MEETING THE RISEN LORD IN GALILEE


EASTER MONDAY

Act 2:14,22-33; Ps 16:1-2,7-11; Mt 28:8-15

Leaving Jerusalem to Galilee

With the Church’s celebration of the resurrection of Jesus Christ commencing with the Easter Vigil, we struggle to receive and assimilate the divine and mysterious gift entrusted to man. It is the greatest thing ever to happen to our nature, the resurrection of the Son of Man from death. The old and sinful human nature cannot accommodate it, for it is a divine reality. Any person who is to encounter it needs a new orientation. Its reception is the birth of a new or regenerated human nature. The women who desired to anoint the dead body of Jesus Christ had what was nearest to the required orientation for the reception of the eternal reality of the Risen Lord. Their desire to see the Lord, dead or alive, made their minds and hearts susceptible to the new and heavenly reality. The desire made them believe the angels with the news of the resurrection of the Lord without any hesitation. They drew the Risen Lord to themselves by their loving desire. “Filled with awe and great joy the women came quickly away from the tomb and ran to tell the disciples.” Their faith in the Good News from the angels prepared them to see the Lord and recognised him. Their desire drew him to them.

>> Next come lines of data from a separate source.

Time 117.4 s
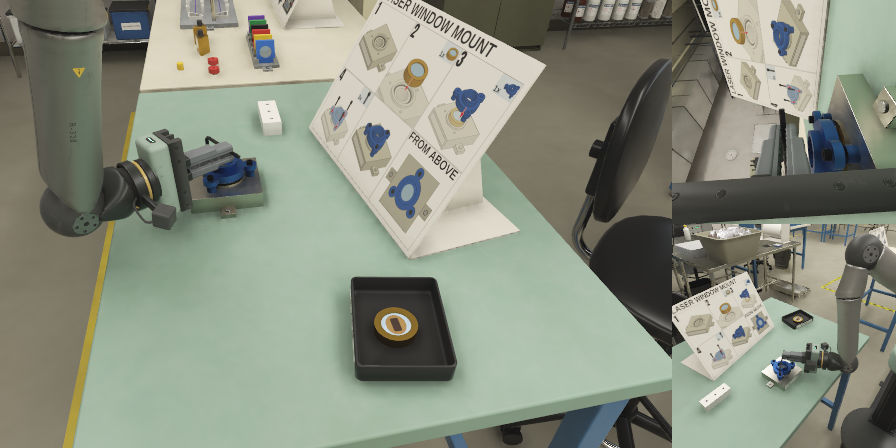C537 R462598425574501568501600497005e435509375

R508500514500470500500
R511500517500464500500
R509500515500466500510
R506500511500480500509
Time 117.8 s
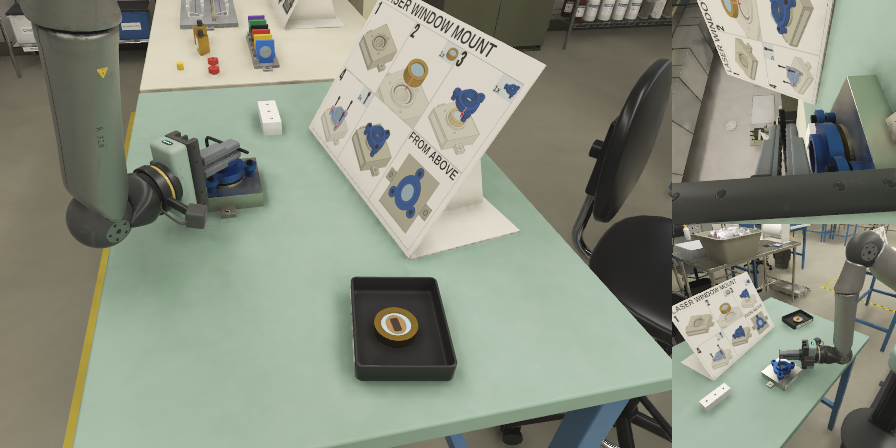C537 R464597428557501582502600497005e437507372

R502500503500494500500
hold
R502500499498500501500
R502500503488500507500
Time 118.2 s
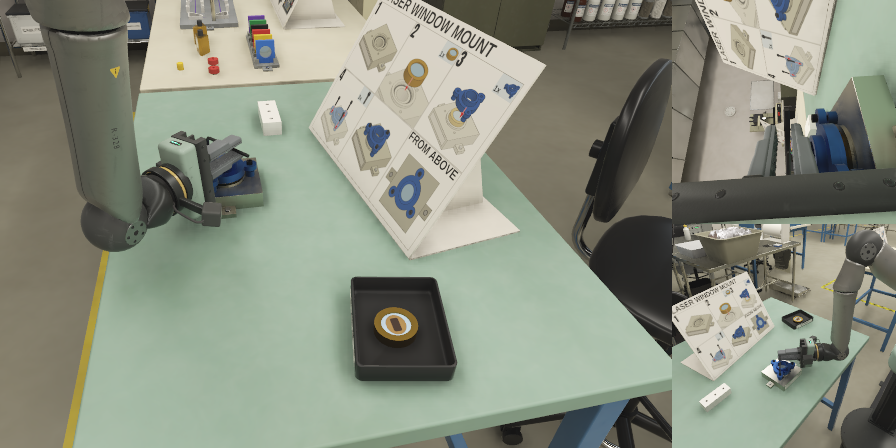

The joy of the women on receiving the Good News from the angels is similar to that of the newly baptised. They have prepared themselves in various ways to encounter the Lord in the Sacraments. They have learned the Catechisms and scriptures; they believed in the teaching of the Church. The faith is necessary to encounter the Lord in the mysteries of the Church celebrated in the Sacraments. We have also renewed our profession of faith in the Lord, with minds and hearts purified through the Lenten observances, and reawakened our desire for the Lord in prayer and meditations. With the newly baptised, we renew our encounter with the Risen Lord in the mysteries we celebrate in the Sacraments of the Church. With these women of faith filled with joy at the news of the Lord’s resurrection, we encounter the Lord as he comes to us. “And there, coming to meet them, was Jesus. ‘Greetings’ he said. And the women came up to him and, falling down before him, clasped his feet. Then Jesus said to them, ‘Do not be afraid; go and tell my brothers that they must leave for Galilee; they will see me there.’” Did we feel deep joy on receiving our Lord in the proclamation of the word of God at our Easter celebration? Did we fall at his feet as he comes to us in the Sacramental and Eucharistic species? These were brief and highly ritualized events in the Church, that represent our Jerusalem.

The Lord urges us all to go down to Galilee, where he will meet us with the brethren. Galilee is the place of the ordinary things of everyday life. It was in Galilee we lived and conceived the desire and hunger to encounter and worship God in Jerusalem. Though Jerusalem is the place of the Temple of God, it is also a place of denial and abandonment of the Lord; it is a place of his passion and crucifixion. Our experience in the Church can make or mare us; it all depends on our prevalent desires and intentions. In the highly ritualised celebration of the mysteries of Christ in the Church, many lose sight of the presence of God, while others reinforce their awareness of the divine. The apostles lost their faith in the Son of Man, but the women’s faith and desire to see the Lord was undaunted. The Risen Lord promised to come to us in the familiar places. But we must not forget that he will only be recognised by faith and not by the senses we used to know him. The brethren must believe the Good News from the women who encountered him to see him. Peter believed them and encountered the Lord at Galilee. Hence, he witnesses to the people about the risen Lord. “Men of Israel, listen to what I am going to say: Jesus the Nazarene was a man commended to you by God by the miracles and portents and signs that God worked through him when he was among you, as you all know.” The Son of Man continues the miracles and signs among us and through us as we testify to his resurrection in faith and love of the Holy Spirit to each other in Galilee, in our families, where he remains with us. He reveals himself only to the eyes of faith.

Let us pray: O God, who give constant increase to your Church by new offspring, grant that your servants may hold fast in their lives to the Sacrament they have received in faith. Through our Lord Jesus Christ, your Son, who lives and reigns with you in the unity of the Holy Spirit, God, for ever and ever.